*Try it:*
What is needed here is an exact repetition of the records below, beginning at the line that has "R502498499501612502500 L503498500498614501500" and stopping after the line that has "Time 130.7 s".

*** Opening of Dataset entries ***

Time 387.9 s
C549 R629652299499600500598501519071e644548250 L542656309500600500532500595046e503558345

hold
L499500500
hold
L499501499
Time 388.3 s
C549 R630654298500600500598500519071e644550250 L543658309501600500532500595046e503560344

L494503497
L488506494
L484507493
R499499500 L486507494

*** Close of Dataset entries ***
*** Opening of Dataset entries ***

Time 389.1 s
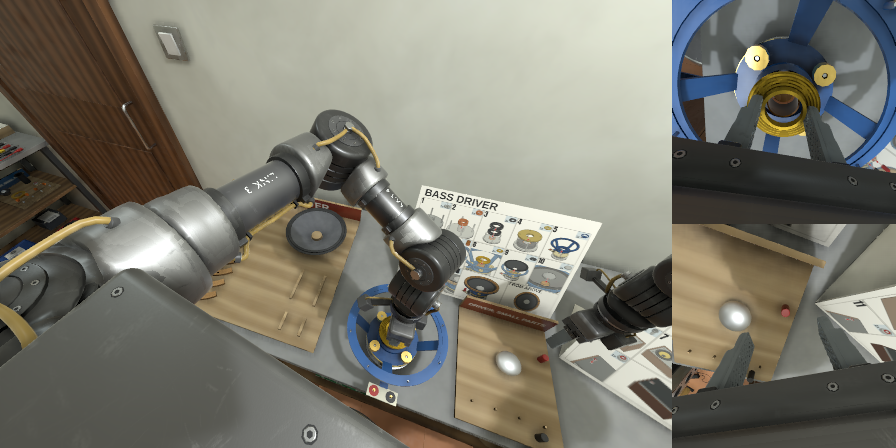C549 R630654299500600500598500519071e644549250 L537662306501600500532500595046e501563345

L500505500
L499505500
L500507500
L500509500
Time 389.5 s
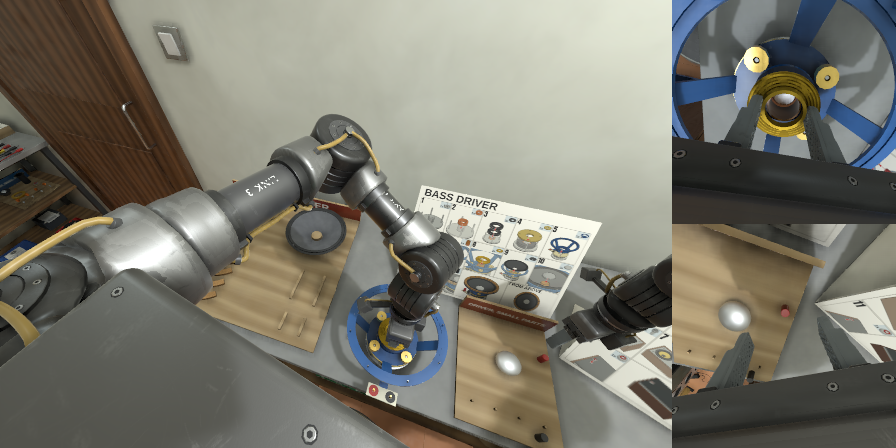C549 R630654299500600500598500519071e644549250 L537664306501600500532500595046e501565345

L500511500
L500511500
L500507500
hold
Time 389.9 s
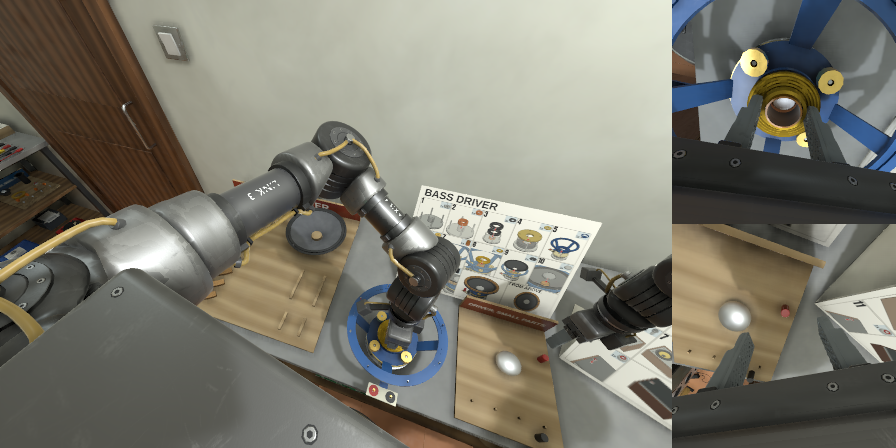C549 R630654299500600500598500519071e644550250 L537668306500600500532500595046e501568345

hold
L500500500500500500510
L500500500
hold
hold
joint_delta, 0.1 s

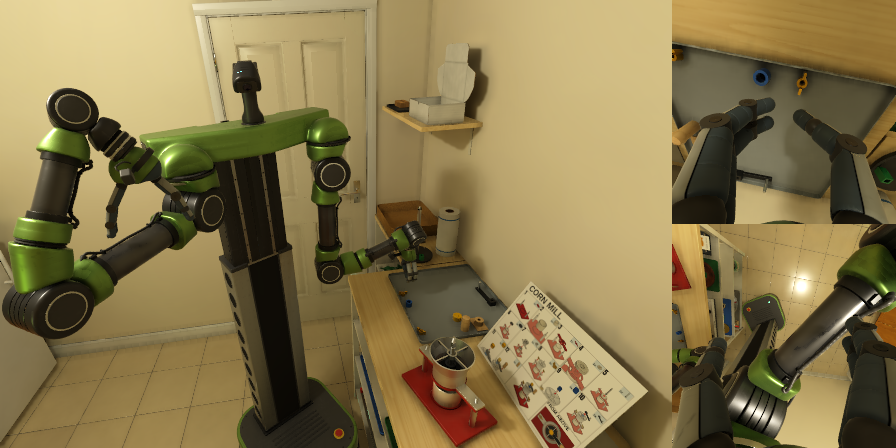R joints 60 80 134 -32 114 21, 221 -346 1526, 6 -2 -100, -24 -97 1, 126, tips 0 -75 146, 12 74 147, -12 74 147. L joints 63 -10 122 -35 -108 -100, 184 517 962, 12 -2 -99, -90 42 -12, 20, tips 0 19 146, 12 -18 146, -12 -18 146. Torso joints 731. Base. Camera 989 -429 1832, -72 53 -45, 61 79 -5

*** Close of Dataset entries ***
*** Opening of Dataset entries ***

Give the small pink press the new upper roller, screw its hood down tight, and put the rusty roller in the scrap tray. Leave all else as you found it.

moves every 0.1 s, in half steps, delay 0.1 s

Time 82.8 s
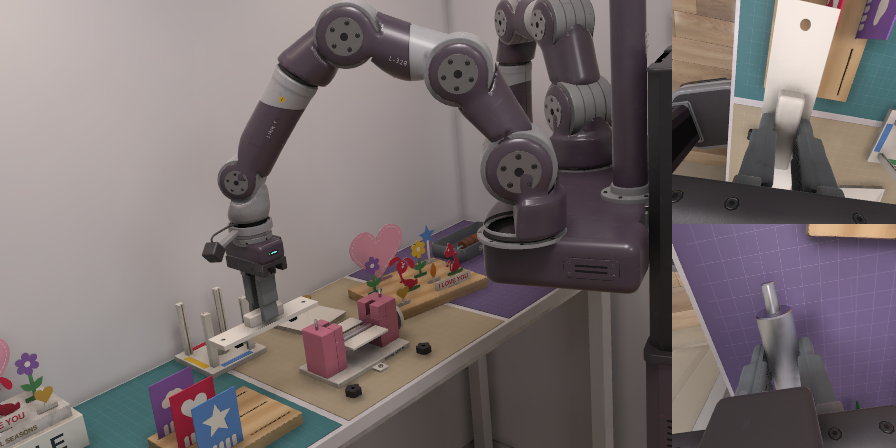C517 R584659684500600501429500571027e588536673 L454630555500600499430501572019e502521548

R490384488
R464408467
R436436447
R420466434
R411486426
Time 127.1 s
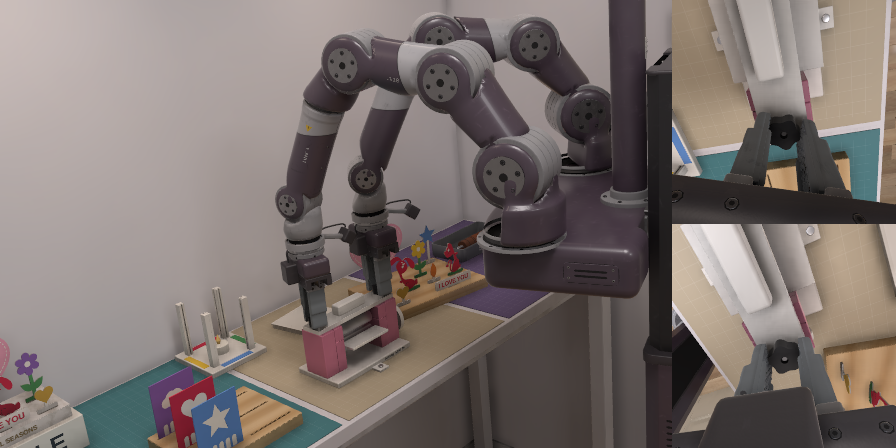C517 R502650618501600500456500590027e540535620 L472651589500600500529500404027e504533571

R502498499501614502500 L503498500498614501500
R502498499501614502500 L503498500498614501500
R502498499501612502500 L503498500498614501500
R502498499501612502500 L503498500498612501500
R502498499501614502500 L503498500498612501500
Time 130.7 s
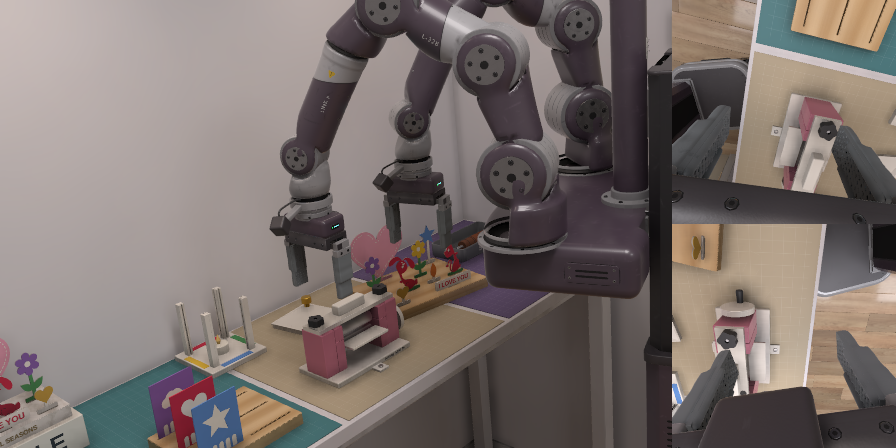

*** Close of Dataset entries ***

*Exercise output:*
R502498499501612502500 L503498500498614501500
R502498499501612502500 L503498500498612501500
R502498499501614502500 L503498500498612501500
Time 130.7 s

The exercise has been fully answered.